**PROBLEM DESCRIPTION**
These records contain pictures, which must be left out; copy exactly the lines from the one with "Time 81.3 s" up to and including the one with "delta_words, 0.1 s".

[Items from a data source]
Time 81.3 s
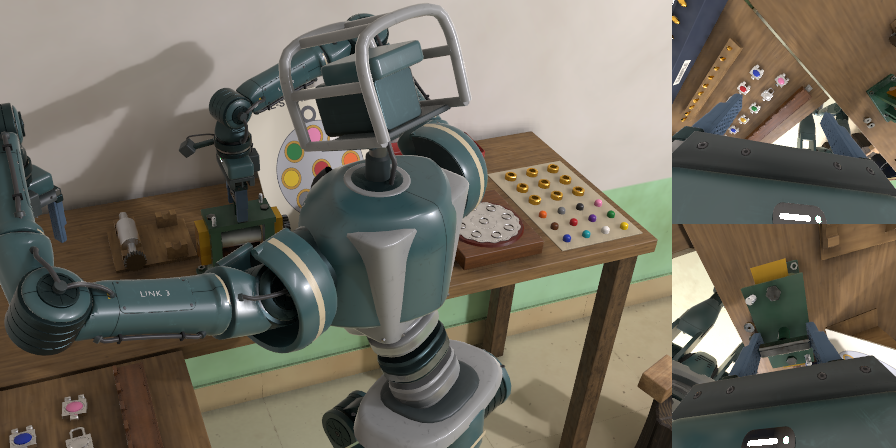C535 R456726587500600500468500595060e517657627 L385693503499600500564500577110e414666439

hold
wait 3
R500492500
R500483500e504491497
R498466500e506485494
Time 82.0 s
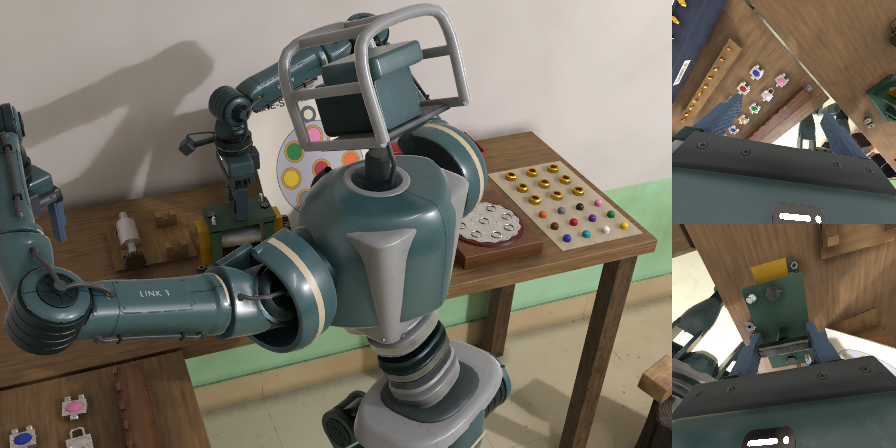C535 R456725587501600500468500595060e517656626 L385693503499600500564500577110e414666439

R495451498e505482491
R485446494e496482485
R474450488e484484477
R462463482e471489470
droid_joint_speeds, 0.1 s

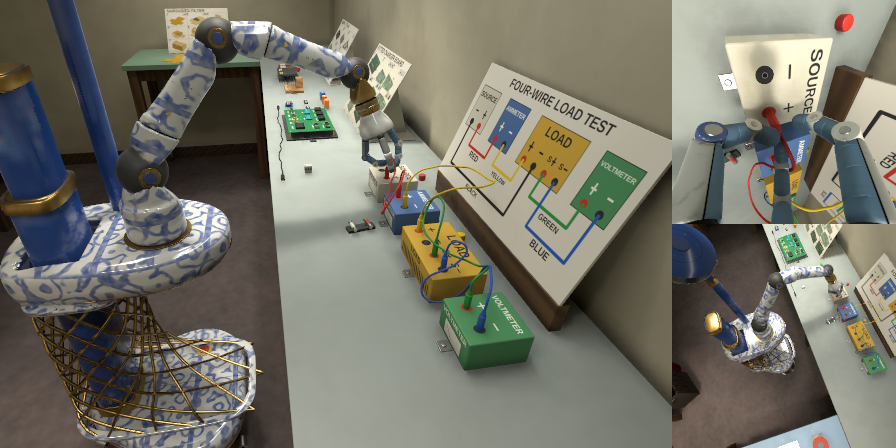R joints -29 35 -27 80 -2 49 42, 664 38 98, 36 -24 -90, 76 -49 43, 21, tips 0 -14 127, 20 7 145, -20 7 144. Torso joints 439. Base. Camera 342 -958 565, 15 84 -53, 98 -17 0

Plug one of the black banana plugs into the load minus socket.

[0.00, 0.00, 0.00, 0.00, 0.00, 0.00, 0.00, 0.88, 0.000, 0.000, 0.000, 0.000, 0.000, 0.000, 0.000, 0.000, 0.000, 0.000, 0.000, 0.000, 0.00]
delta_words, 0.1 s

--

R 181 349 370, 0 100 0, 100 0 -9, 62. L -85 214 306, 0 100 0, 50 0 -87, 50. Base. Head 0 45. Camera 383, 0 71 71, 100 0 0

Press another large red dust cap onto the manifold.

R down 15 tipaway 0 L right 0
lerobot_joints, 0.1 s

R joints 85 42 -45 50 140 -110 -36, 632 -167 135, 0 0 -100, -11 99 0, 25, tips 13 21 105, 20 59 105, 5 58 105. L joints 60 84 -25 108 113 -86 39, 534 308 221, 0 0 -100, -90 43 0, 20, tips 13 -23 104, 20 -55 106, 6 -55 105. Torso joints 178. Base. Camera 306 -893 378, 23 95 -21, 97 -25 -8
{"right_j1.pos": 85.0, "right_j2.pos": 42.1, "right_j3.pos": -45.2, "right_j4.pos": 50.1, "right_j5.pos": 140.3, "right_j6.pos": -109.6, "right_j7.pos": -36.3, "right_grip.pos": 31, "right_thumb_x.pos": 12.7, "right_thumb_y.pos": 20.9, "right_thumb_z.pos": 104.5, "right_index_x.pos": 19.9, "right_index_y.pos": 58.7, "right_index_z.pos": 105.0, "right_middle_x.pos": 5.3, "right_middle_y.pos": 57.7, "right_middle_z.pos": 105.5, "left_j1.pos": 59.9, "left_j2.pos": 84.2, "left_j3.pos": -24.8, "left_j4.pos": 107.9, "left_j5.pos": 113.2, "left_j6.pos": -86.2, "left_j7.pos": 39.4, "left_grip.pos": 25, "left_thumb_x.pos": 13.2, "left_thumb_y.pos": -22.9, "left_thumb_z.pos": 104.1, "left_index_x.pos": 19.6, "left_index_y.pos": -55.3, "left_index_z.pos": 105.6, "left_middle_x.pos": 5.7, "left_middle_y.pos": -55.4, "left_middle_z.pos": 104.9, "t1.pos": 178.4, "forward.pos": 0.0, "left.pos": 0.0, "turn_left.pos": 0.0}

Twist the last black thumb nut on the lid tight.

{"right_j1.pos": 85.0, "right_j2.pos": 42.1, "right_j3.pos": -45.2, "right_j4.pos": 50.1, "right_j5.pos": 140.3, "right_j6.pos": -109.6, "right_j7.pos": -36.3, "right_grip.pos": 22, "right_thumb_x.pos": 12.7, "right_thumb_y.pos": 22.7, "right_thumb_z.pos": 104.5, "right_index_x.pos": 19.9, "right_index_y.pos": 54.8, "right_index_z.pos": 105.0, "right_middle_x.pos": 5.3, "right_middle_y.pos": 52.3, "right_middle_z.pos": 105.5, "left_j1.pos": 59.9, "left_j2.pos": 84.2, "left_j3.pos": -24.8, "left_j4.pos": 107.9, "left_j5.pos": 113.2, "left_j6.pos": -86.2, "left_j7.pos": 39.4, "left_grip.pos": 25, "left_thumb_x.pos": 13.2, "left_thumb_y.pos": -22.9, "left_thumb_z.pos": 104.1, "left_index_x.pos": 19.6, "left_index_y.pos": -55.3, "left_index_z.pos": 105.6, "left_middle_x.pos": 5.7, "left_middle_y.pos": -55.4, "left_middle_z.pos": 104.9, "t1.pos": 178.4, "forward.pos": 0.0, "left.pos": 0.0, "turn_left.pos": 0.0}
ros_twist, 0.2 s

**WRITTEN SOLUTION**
Time 81.3 s
C535 R456726587500600500468500595060e517657627 L385693503499600500564500577110e414666439

hold
wait 3
R500492500
R500483500e504491497
R498466500e506485494
Time 82.0 s
C535 R456725587501600500468500595060e517656626 L385693503499600500564500577110e414666439

R495451498e505482491
R485446494e496482485
R474450488e484484477
R462463482e471489470
droid_joint_speeds, 0.1 s

R joints -29 35 -27 80 -2 49 42, 664 38 98, 36 -24 -90, 76 -49 43, 21, tips 0 -14 127, 20 7 145, -20 7 144. Torso joints 439. Base. Camera 342 -958 565, 15 84 -53, 98 -17 0

Plug one of the black banana plugs into the load minus socket.

[0.00, 0.00, 0.00, 0.00, 0.00, 0.00, 0.00, 0.88, 0.000, 0.000, 0.000, 0.000, 0.000, 0.000, 0.000, 0.000, 0.000, 0.000, 0.000, 0.000, 0.00]
delta_words, 0.1 s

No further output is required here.